A majority of Chicago voters ousted incumbent Mayor Lori Lightfoot in the mayoral primary. With just under 17% of the vote, Lightfoot became the first mayor not to advance to the runoff election. In one month, the general election could serve as a bellwether for how Democratic voters across the nation think about crime, a topic that became deeply politicized during an uptick in violence during COVID-19 and the calls for police reform after George Floyd's murder, reports The Guardian. In the primary, Lightfoot attempted to market herself as a moderate candidate.
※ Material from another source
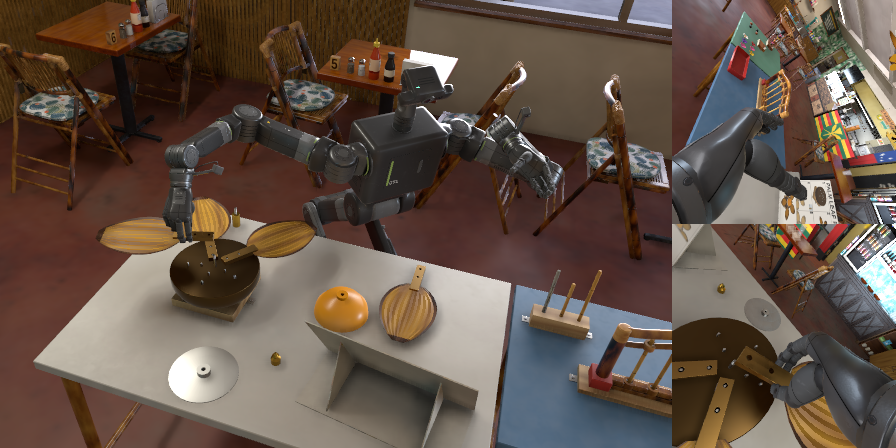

Many voters bolted in one of two other directions: to Cook County Commissioner Brandon Johnson, the most progressive option, and Paul Vallas, the former CEO of Chicago public schools, the most conservative. Vallas, who came in ninth place in his last run for mayor in 2019, ripped a page from the Republican playbook with a law-and-order message. On election night, he placed crime at the forefront of his campaign, declaring public safety a “civil right”. He also received an endorsement from the Fraternal Order of Police, along with its Trump-supporting president John Catanzara, and has pledged to fill Chicago’s 1,700 police vacancies.
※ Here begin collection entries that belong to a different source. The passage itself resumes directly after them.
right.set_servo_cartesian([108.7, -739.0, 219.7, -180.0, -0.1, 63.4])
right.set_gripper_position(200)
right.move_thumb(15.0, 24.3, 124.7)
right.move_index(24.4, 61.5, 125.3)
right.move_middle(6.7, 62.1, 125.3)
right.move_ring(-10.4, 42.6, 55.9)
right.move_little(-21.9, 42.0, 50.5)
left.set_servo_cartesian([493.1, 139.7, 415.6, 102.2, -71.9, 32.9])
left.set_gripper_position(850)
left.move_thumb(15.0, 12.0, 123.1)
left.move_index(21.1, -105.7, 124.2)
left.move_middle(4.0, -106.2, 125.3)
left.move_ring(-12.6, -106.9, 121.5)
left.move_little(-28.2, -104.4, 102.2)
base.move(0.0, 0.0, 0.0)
Johnson’s résumé as a former teacher and Chicago Teachers Union deputy political director puts him at odds with Vallas. Johnson’s progressive approach toward criminal justice would include a mental health hotline and eliminating no-knock warrants. He also committed to ending the city’s contract with ShotSpotter, which the city’s own inspector general found “rarely leads to evidence of a gun-related crime”. Johnson and Vallas agree on some policy issues, including changing the Chicago police department’s patrol plan to allocate more police officers during high crime hours. Both have backed boosting the number of detectives so that police can solve more murders. How the two candidates communicate their message on crime to Black voters will prove crucial. In the primary, Johnson got support from white progressives on the North Side but in order to beat Vallas, he’ll have to court Hispanics on the West Side who voted for his progressive rival. For Vallas, the endorsement from the Fraternal Order of Police will either become his winning advantage or his Achilles heel.